Hi,
I have a weird situation. I am trying to scaffold a genome assembly using few Illumina mate pair libraries. The original assembly scaffold N50 is 303KB but after scaffolding using SSPACE the N50 reduces close to 160KB. I dont understand why this is happening? What confuses me is that with every mate pair library the scaffolder outputs some good numbers under Satisfied in distance/logic within a given contig pair (pre-scaffold).

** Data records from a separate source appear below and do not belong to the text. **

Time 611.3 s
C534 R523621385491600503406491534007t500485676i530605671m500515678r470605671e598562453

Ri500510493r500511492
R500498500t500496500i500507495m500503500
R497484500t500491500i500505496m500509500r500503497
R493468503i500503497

Here is the whole scaffolding run log:
READING READS LIB20870:
------------------------------------------------------------
Total inserted pairs = 10654771
------------------------------------------------------------
READING READS LIB20871:
------------------------------------------------------------
Total inserted pairs = 13697194
------------------------------------------------------------
READING READS LIB20872:
------------------------------------------------------------
Total inserted pairs = 12879817
------------------------------------------------------------
READING READS LIB20873:
------------------------------------------------------------
Total inserted pairs = 15300189
------------------------------------------------------------
READING READS LIB20874:
------------------------------------------------------------
Total inserted pairs = 14841054
------------------------------------------------------------
LIBRARY LIB20870 STATS:
################################################################################
MAPPING READS TO CONTIGS:
------------------------------------------------------------
Number of single reads found on contigs = 9753025
Number of read-pairs used for pairing contigs / total pairs = 3549531 / 3566951
------------------------------------------------------------
READ PAIRS STATS:
Assembled pairs: 3549531 (7099062 sequences)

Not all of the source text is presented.